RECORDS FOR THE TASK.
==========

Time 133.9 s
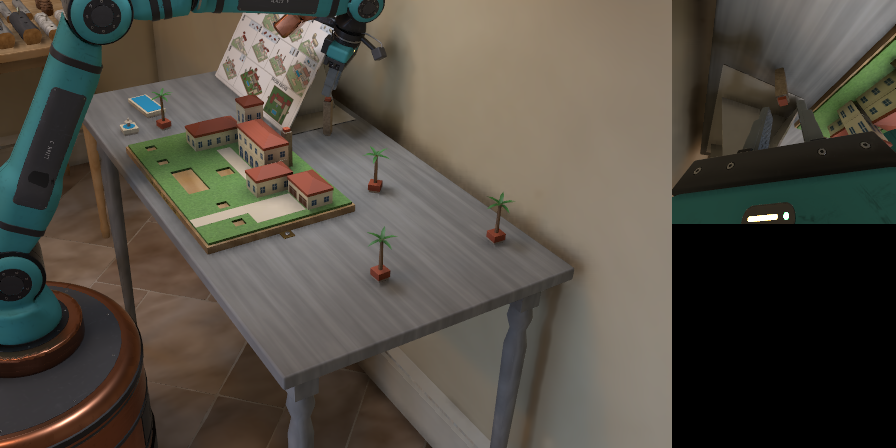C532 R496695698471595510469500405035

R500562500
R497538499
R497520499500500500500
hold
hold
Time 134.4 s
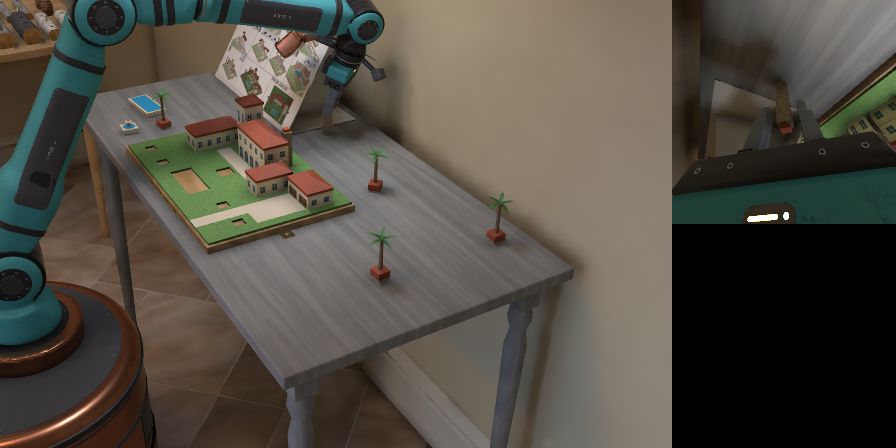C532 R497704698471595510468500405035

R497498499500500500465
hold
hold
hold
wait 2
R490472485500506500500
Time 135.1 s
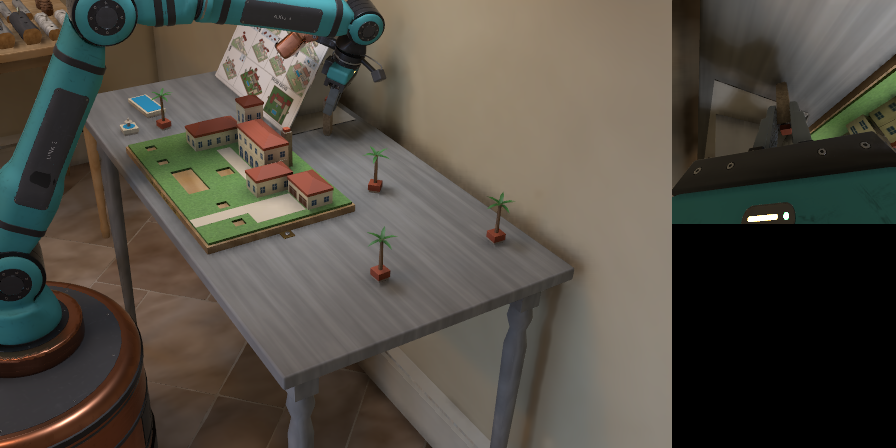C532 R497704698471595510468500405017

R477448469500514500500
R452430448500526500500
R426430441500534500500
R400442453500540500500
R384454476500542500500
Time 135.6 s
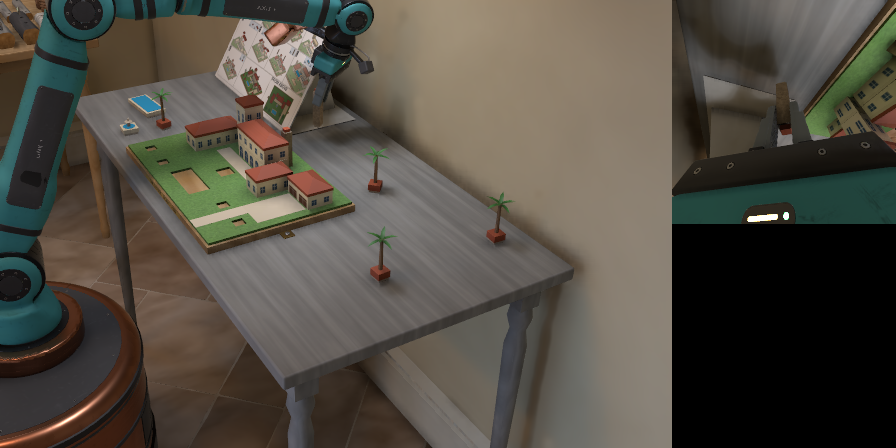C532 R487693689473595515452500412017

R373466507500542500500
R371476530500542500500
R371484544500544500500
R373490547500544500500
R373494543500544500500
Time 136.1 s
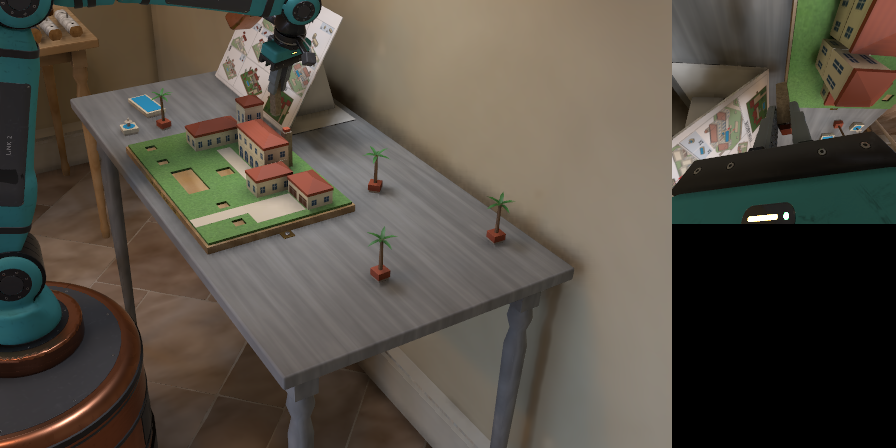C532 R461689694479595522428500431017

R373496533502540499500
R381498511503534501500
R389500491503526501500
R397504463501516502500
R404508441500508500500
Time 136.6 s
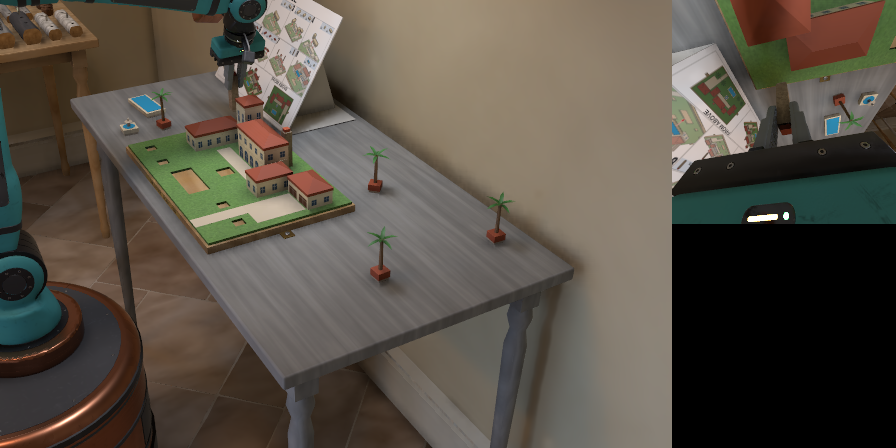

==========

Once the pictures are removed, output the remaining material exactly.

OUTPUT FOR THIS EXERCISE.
Time 133.9 s
C532 R496695698471595510469500405035

R500562500
R497538499
R497520499500500500500
hold
hold
Time 134.4 s
C532 R497704698471595510468500405035

R497498499500500500465
hold
hold
hold
wait 2
R490472485500506500500
Time 135.1 s
C532 R497704698471595510468500405017

R477448469500514500500
R452430448500526500500
R426430441500534500500
R400442453500540500500
R384454476500542500500
Time 135.6 s
C532 R487693689473595515452500412017

R373466507500542500500
R371476530500542500500
R371484544500544500500
R373490547500544500500
R373494543500544500500
Time 136.1 s
C532 R461689694479595522428500431017

R373496533502540499500
R381498511503534501500
R389500491503526501500
R397504463501516502500
R404508441500508500500
Time 136.6 s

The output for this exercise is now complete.